3. Несколько раз в не зависящих друг от друга источниках встречала фразу: «Никто не понял женщины лучше Толстого и Бальзака». Она всегда вгоняла меня в лёгкую оторопь. О Бальзаке судить не берусь, читала лишь Лилию долины, а Блеск и нищету бросила, так же не дочитав (забавная параллель), - о Толстом: ничего он в моём восприятии в женщине не понял. Он взял тут и там самое поверхностное, усугубил и выдал за глубокий психологизм. Здесь сразу: Толстой для меня наблюдатель, но не психолог, нет. Лишь однажды, в Анне Карениной, с самой Анной он подступил близко-близко к разгадке женщины, всего самого глубинного, нутряного, бескрайнего, тёмного, сильно-слабого, самоотверженного в ней, но, заглянув в бездну, испугался, что бездна в ответ заглянет в него, и наказал Анну за то, что она ему показала, за то, насколько женщина как существо низшее и презираемое внезапно оказалась глубока. Достоевский же описал в своих женщинах гораздо больше, он заглянул так глубоко, до страшного, что немеют руки, он докопался до таких глубин, куда мы сами вообще никогда не рискуем смотреть. Всё прекрасное и омерзительное одновременно он показывал так, словно говорил: она имеет на это право. Любой имеет на это право. Человек вообще имеет право чувствовать и думать, как хочет и может.

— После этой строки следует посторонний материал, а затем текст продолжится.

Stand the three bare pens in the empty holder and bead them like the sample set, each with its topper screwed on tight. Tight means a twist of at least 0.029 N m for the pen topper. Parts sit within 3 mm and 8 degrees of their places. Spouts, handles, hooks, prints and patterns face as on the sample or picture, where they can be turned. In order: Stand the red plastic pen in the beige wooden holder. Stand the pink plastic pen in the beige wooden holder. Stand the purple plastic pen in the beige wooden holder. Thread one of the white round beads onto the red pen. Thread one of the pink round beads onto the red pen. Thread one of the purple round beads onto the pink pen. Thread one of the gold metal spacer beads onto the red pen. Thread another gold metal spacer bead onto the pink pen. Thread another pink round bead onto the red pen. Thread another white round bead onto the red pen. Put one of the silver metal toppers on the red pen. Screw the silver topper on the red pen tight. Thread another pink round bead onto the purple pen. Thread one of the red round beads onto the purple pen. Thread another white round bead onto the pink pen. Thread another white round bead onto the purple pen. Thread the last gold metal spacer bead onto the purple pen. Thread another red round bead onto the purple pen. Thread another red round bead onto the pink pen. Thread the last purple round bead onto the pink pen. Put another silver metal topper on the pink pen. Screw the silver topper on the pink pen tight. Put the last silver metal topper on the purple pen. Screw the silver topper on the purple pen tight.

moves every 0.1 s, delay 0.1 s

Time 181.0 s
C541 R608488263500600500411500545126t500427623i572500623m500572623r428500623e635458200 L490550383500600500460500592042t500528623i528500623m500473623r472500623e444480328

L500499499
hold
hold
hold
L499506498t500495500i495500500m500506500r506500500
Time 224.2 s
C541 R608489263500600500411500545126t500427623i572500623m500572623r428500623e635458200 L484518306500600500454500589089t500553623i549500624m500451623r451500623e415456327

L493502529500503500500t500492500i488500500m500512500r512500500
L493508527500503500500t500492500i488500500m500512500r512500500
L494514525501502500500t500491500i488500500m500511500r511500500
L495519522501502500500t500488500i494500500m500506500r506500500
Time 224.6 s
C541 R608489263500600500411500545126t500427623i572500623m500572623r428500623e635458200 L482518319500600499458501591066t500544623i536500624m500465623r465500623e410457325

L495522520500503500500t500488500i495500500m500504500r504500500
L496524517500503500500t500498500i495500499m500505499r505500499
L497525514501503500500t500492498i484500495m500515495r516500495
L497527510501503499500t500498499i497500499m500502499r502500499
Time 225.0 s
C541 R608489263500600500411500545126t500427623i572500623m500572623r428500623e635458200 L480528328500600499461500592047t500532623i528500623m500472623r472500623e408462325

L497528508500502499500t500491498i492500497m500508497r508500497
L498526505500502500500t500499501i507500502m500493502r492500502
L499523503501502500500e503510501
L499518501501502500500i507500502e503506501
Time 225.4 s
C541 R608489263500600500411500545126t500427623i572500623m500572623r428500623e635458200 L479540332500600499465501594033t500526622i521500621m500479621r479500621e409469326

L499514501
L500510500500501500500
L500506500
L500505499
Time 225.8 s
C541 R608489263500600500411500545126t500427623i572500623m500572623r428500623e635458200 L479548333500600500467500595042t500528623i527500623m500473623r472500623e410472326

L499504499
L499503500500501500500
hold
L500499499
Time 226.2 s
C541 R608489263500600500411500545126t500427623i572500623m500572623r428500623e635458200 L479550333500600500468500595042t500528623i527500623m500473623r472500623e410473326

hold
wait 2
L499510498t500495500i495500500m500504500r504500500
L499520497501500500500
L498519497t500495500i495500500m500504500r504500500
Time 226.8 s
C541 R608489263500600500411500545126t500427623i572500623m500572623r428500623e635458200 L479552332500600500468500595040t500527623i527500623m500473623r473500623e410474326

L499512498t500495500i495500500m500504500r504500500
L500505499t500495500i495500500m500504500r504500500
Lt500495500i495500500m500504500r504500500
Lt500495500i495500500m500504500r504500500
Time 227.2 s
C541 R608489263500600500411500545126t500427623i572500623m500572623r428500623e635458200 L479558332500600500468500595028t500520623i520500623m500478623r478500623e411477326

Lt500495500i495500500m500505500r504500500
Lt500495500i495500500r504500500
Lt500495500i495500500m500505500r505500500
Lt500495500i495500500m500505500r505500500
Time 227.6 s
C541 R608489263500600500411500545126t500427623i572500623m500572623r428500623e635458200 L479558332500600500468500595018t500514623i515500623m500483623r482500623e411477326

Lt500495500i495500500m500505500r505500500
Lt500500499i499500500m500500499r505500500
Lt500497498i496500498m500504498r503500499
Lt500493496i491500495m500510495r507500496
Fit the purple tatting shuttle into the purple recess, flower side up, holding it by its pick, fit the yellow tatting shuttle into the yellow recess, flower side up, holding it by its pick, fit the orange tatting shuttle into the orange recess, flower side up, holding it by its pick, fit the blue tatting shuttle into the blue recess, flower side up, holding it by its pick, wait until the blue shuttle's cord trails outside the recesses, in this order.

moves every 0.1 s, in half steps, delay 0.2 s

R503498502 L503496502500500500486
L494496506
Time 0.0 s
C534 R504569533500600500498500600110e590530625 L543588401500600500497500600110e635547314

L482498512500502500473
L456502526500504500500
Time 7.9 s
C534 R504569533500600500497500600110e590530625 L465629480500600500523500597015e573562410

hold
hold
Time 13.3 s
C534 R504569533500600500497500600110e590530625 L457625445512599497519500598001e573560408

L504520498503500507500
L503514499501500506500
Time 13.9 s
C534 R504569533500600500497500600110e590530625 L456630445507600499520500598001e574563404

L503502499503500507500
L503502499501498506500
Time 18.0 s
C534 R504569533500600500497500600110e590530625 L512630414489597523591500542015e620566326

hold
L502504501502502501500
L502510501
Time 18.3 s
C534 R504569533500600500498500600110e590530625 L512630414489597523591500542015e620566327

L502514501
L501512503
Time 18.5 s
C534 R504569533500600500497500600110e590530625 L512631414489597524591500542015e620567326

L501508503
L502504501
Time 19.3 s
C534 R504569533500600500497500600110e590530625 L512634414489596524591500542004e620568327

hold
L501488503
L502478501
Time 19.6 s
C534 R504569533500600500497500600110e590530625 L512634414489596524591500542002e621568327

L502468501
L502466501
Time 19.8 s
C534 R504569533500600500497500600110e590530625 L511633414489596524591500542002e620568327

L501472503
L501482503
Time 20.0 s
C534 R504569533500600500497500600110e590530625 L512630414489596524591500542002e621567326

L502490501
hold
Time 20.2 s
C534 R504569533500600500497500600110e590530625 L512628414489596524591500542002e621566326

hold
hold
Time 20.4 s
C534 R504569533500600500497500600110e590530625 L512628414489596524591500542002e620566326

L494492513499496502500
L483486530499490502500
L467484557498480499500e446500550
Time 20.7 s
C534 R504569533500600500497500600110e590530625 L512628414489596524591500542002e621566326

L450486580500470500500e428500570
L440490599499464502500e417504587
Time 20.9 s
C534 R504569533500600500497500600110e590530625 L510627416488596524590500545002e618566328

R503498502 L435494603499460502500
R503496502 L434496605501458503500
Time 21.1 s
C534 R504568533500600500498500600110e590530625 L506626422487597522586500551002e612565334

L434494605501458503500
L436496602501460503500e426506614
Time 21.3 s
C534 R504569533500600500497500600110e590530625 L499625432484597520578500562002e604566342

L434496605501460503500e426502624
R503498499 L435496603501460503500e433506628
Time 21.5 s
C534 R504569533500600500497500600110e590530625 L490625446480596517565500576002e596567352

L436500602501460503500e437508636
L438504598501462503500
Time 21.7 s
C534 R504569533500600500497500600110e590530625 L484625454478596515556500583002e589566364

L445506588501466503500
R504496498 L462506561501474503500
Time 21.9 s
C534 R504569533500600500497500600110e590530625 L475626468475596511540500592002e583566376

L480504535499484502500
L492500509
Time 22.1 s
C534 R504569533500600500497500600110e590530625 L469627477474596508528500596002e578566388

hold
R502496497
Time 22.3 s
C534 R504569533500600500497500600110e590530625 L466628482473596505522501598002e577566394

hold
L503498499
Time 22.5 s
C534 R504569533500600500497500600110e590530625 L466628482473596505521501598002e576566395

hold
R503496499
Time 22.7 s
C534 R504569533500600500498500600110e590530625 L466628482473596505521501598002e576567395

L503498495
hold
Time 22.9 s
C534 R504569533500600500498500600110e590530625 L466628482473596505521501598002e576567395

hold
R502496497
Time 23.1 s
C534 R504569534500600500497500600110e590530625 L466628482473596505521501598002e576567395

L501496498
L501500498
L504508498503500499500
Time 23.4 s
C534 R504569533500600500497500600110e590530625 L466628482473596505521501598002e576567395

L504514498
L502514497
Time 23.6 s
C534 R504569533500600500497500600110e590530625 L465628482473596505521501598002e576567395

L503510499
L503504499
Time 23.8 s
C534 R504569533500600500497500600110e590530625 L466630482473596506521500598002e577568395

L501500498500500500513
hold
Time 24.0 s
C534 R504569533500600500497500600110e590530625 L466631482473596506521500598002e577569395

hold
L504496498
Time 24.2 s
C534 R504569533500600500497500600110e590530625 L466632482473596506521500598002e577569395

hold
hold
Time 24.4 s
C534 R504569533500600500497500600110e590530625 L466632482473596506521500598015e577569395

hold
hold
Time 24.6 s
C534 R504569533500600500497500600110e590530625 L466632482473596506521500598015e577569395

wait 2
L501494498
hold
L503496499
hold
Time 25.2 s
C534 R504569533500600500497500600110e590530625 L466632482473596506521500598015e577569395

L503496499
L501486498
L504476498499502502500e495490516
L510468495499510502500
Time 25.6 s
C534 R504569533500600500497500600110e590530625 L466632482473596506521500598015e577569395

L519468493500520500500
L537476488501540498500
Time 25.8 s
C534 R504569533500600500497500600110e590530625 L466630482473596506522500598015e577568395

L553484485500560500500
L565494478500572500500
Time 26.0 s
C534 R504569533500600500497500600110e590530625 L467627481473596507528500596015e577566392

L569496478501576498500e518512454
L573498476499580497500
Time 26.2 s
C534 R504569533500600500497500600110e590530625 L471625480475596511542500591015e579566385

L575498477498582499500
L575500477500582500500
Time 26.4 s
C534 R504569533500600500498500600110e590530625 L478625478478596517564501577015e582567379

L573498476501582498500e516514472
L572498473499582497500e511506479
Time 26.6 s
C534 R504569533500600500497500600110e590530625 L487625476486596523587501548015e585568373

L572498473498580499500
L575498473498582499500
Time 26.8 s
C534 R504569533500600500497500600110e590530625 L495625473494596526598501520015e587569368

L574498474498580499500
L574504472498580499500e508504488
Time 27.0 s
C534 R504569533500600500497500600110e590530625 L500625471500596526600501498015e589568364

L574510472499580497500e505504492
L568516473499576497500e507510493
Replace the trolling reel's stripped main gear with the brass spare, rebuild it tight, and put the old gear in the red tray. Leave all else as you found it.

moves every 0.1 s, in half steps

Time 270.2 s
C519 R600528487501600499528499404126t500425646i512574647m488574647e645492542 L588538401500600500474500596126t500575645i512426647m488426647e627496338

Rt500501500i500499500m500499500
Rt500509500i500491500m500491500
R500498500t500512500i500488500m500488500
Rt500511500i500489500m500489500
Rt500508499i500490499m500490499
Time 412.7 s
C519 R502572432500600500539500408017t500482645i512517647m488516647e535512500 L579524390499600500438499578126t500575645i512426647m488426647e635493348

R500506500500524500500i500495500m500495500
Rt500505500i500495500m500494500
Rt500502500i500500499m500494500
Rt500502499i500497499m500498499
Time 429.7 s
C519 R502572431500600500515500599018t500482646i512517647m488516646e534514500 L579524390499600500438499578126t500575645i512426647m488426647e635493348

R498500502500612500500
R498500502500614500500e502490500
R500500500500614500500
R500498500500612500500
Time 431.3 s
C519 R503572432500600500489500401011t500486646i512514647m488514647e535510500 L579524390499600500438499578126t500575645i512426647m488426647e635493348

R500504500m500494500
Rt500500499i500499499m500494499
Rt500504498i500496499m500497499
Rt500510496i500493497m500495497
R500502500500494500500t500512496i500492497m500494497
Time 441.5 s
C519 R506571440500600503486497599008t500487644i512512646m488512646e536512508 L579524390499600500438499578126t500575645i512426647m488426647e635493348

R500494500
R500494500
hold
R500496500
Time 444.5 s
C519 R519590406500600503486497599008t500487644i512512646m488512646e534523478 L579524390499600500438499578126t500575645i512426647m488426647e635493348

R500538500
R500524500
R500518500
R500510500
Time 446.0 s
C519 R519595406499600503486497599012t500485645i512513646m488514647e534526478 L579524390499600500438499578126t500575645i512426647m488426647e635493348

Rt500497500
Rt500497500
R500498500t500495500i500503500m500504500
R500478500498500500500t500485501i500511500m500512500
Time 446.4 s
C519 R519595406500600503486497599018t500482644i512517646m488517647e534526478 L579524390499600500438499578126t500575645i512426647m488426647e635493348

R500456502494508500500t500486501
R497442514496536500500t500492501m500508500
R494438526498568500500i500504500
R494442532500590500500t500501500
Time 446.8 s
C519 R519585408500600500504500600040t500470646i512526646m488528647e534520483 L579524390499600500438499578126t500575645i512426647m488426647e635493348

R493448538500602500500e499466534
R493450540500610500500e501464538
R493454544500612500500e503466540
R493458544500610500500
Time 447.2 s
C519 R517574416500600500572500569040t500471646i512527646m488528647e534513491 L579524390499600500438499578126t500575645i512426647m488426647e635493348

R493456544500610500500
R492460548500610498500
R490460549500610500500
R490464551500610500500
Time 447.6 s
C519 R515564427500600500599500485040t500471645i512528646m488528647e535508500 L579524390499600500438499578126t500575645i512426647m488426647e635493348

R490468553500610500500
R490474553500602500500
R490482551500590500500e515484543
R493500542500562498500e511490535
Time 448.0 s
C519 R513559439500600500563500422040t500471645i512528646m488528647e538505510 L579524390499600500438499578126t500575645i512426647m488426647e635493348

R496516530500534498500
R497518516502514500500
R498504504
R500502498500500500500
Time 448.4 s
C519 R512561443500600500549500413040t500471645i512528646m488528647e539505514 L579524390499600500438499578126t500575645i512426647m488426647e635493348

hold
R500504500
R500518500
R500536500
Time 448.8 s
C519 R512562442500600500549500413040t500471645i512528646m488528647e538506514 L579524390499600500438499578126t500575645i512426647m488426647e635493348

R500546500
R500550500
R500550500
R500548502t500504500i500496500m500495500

Ф.М. не боялся патологичного, абсурдного, чернушного в людях, ибо никто не совершенен. Толстой боялся, отплёвывался, открещивался от этой исконной, природной черноты, судил её, не вникая. Один предпочитал погружаться на дно людских душ, другой - выхолащивать (или, будучи великим писателем, погрузившись против собственной воли, за это карал). Сопереживатель и каратель. Психолог и учитель. Таковы они для меня.
NB! Не отрицаю величия Толстого. Достоевский - погружение в человека, в чувства и помыслы; читая его, невольно уверуешь в существование бессмертной души, ибо не может вот это всё быть просто продуктом высокоорганизованной материи мозга. Толстой же - это великолепный исторический анализ, срез событий, эпохи, действительности. Он гениален как хронист и патологоанатом общества. Опять, смотрите: внутреннее и внешнее. Так вот внутреннее для меня всегда будет важнее. Всё, сказанное выше, не о том, что Ф.М. лучше вообще (конкретно для меня - да, но не на весах всемирной литературы), а Л.Н. хуже. Это о том, что лично я, как читатель, предпочитаю именно внутреннее, то есть, Достоевского. Я не хочу стоять бок о бок с наблюдателем и фиксировать в блокноте, чтобы потом выдать рецензию на жизнь. Я хочу натягивать на себя склизкую, мокрую изнутри от соков и крови чужую шкуру, чтобы, обрушиваясь в темноту человеческой души, знать: оттуда, с самого дна, всегда будет тянуться тоненькая лесенка наверх, к небесам.